15 January 2024
By: Lloyd Phillips
The tally of Thursday afternoon’s vote by Tongaat Hulett’s creditors on whether to accept Vision’s proposed business rescue plan for the company was reportedly 98,51% in favour and 1,49% against.
Thursday’s vote by Tongaat’s creditors to accept the Vision Parties’ bid and proposed business rescue plan has been met with relief across South Africa’s entire primary sugar cane value chain – especially Tongaat’s thousands of suppliers and employees.
Tongaat has been in voluntary – and often tumultuous – business rescue since October 27, 2022, and if the business rescue plan had been rejected it would have faced liquidation.
Dave Howells, managing director of Tongaat’s Sugar South Africa subsidiary, wrote to his company’s employees and other stakeholders on Friday.
“The vote in favour of the Vision Parties’ business rescue plan [is] positive news for our employees, our businesses across all geographies and our stakeholders,” he wrote.
“While there is still much to be done in our journey, today we are celebrating the achievement of a key milestone. Today finally provides some certainty to stakeholders on the way forward.”
Howells wrote that Tongaat can officially exit business rescue only once Vision’s plan has been substantially implemented and the company is no longer financially distressed.

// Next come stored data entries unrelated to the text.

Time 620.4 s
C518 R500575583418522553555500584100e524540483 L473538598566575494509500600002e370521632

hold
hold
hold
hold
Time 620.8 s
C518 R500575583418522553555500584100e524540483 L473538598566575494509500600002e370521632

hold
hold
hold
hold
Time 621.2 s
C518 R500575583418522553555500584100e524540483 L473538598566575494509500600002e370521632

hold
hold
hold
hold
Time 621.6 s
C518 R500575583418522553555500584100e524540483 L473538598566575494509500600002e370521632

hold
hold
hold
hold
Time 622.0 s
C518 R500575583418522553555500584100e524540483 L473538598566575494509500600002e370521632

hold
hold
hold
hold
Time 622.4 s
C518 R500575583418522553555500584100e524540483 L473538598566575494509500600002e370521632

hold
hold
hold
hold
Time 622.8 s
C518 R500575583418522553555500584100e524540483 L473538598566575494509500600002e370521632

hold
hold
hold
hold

He also pointed out that during the meeting before Thursday’s vote, Vision representative Robert Bessinger said the company believes Tongaat is a leading sugar and animal feeds business with a good asset base across Southern Africa.
The chairperson of the SA Canegrowers, Andrew Russell, said the association is encouraged that Tongaat’s business rescue practitioners have secured a partner to help save the company’s sugar mills and other businesses. Their operations are “critically important” for their employees and for tens of thousands of small-scale sugar cane growers and their own employees.
However, Russell said SA Canegrowers is awaiting Vision’s confirmation “of its commitment to pay the industry levies owed to the South African Sugar Association (SASA) by Tongaat Hulett”.
Tongaat’s voluntary business rescue left the primary sugar cane value chain in a precarious state and caused uncertainty for growers supplying their harvests to Tongaat’s sugar mills, he said.
“These hardships were exacerbated by the decision of the business rescue practitioners to challenge the legal validity of the financial obligations – more than R900 million – owed by Tongaat Hulett to the industry body.”
African Farming has previously reported that according to the wider primary sugar cane value chain and the Durban high court, Tongaat is liable for these financial obligations in terms of the Sugar Industry Act (9 of 1978) and the Sugar Industry Agreement (1994).
It has also been previously reported that Tongaat’s business rescue practitioners and Vision are likely to approach the court for leave to appeal the previous judgement maintaining Tongaat’s liability for these financial obligations.
Russell said: “The Vision group has yet to commit to payment of outstanding levies before any appeals of the [Durban high court’s] declarator order have been exhausted, leaving open the possibility of further costly and time-consuming litigation”. At the time of publication, African Farming had not yet received statements from SASA and another South African sugar cane miller, RCL Foods, in response to the formal adoption of Vision’s business rescue plan for Tongaat. SASA and RCL Foods have previously been litigants against Tongaat Hulett and its business rescue practitioners.